Então se o seu fundamento é diferente do deles: marmoteiro; se na sua casa ou templo as regras são diferentes: marmoteiro; se nos teus rituais existem diferenças estruturais: marmoteiro. Ou seja, se é diferente do que eu faço, ou se eu não tenho o conhecimento dos seus fundamentos, a origem deles, então é tudo marmoteiro. Na Antiguidade mal dizer ou caluniar o culto dos outros era uma ofensa gravíssima, assim como é deselegante perguntar quanto alguém ganha no trabalho. O indivíduo que faz isso é um espaçoso, como se diz. No Mundo Antigo era comum em um demus (povoado), o culto a alguma divindade, às vezes algumas, com abordagens distintas entre as famílias. Não havia a ideia de regras a serem observadas. Embora a divindade adorada fosse a mesma, os métodos eram particulares. Por que? A resposta eu venho discutindo desde o primeiro volume do Daemonium: a fórmula mágica do espírito tutelar.

Em um período anterior a formação da pólis, como demonstrei no artigo Quimbanda: A Goécia Tradicional Brasileira, os cultos as divindades eram familiares. Os deuses não possuíam nomes próprios; hermes por exemplo, era um adjetivo, uma qualidade, potência ou poder, assumida por um espírito tutelar intermediário do reino dos mortos, um ancestral. Como venho demonstrando desde o primeiro volume do Daemonium, a fórmula mágica do espírito tutelar, que é a fórmula mágica universal da goécia, está no cerne dos cultos mais antigos, e também anteriores ao Mundo Antigo. Como o espírito tutelar que assume a função arquetípica intermediária do poder reverenciado tem suas características peculiares, obviamente o culto familiar terá uma identidade própria, distinta do culto de outras famílias, mesmo àquelas que reverenciam o mesmo poder, a mesma potência.

E isso permanece nas culturas mágicas da África e nos diversos cultos afro-diaspóricos nas Américas: na Quimbanda quem define a linha de trabalho, i.e. o sistema mágico do templo é o Exu tutelar do adepto, dentro da estrutura de uma vertente, como veremos no próximo ensaio de Táta Zelawapanzu: Quem Define a Quimbanda? Por isso não faz sentido algum mal dizer e caluniar como marmoteiro um indivíduo que pratica uma Quimbanda, Umbanda etc. diferente da sua. Marmotagem de verdade é estelionato e charlatanismo, ambos são crimes no Brasil.

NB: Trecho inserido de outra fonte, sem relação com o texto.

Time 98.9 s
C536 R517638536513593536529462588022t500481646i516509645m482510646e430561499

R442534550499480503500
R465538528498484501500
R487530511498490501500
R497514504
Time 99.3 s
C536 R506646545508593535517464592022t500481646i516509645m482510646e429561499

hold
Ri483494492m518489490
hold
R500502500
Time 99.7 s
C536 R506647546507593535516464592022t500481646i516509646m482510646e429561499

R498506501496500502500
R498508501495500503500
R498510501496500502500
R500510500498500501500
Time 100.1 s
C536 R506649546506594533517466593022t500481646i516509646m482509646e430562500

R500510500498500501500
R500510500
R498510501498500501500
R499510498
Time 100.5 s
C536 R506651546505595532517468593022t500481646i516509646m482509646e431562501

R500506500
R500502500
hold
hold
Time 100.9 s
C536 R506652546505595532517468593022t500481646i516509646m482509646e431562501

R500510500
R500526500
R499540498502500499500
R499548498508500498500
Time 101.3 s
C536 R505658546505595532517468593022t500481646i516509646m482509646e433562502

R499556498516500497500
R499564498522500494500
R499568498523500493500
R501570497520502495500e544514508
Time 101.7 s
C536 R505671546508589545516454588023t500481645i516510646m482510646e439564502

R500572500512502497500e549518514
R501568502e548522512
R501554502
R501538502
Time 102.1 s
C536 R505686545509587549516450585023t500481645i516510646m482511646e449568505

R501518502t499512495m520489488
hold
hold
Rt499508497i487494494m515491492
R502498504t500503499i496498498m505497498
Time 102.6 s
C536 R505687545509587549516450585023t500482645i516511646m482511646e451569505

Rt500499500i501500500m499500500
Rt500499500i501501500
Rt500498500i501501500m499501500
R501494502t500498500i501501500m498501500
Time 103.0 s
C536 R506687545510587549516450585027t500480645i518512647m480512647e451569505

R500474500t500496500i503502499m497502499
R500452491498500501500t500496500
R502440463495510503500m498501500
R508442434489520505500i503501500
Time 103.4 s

Mas para poder apreciar a complexidade das fusões mítico-religiosas em sua inteireza e particularidades, é preciso sair da poça do senso comum e imergir nas profundezas hierofânicas dos cultos. Tem um ditado na cultura afro-brasileira que diz: a gente não fala de um culto que não somos iniciados. Esse ditado é uma regra de conduta nos cultos de ancestralidade, e o contrário disso ninguém vê com bons olhos. Então Táta Zelawapanzu pergunta: quem é o papa que define o que você pode ou não fazer no seu culto? Sincretismos, associações, técnicas de magia etc.? Em uma contemporaneidade digitalizada em um globalismo radical, as mídias sociais multiplicaram esses donos da religião, prontos a fazer um react dos seus métodos, dos seus fundamentos, das suas divindades cultuadas etc. na intenção de ganhar likes.